Kulechov pada hari Selasa menerbitkan artikel panjang di platform X, yang merangkum pandangannya tentang model tata kelola DAO, dikaitkan dengan kontroversi tata kelola Aave terbaru. Sebelumnya, konflik tata kelola internal Aave DAO menyebabkan tim kontributor inti BGD Labs dan ACI sementara menarik diri dari pekerjaan terkait protokol, memicu diskusi luas di komunitas.
Kulechov menunjukkan bahwa model tata kelola DAO saat ini seringkali terlalu lambat, misalnya memerlukan diskusi forum selama beberapa minggu, suhu voting, dan beberapa putaran pemungutan suara resmi, sehingga membuat protokol kesulitan mengikuti ritme pasar dalam pengambilan keputusan dan iterasi produk. Sementara itu, tata kelola DAO juga rentan menjadi semakin politis, di mana peserta mungkin membentuk aliansi dan mengandalkan suara yang lebih keras untuk mendorong usulan.

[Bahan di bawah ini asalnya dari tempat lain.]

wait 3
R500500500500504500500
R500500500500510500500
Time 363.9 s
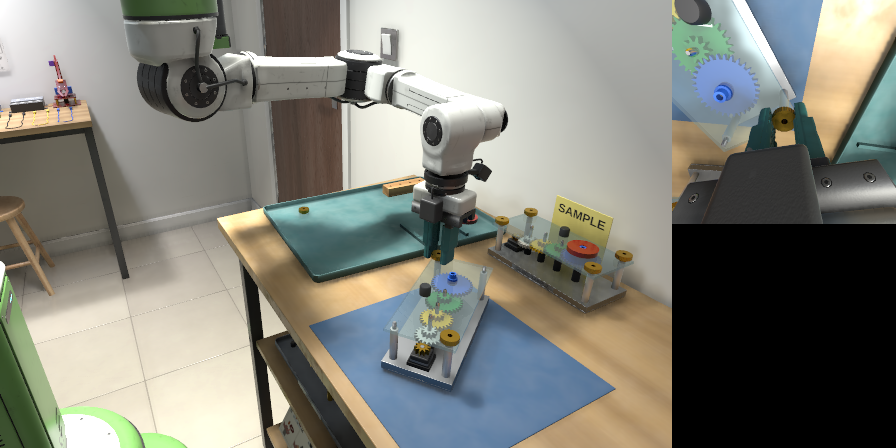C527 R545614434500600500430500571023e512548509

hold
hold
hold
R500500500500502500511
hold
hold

Dia mengatakan: "Banyak pendiri proyek kripto berpikir demikian, tetapi jarang mengatakannya secara terbuka—mengelola DAO dengan cara kita saat ini sangat sulit, dan kesulitan ini bukan tantangan teknis, melainkan perjuangan sehari-hari melawan struktur organisasi itu sendiri."
Meskipun demikian, Kulechov menekankan bahwa DAO masih memiliki nilai penting, tetapi perlu dioptimalkan dalam struktur tata kelola dan mekanisme eksekusi agar dapat mempertahankan prinsip desentralisasi sekaligus mencapai kemampuan eksekusi yang lebih efisien, sehingga membantu Aave terus berkembang di pasar pinjam-meminjam global yang bernilai triliunan dolar.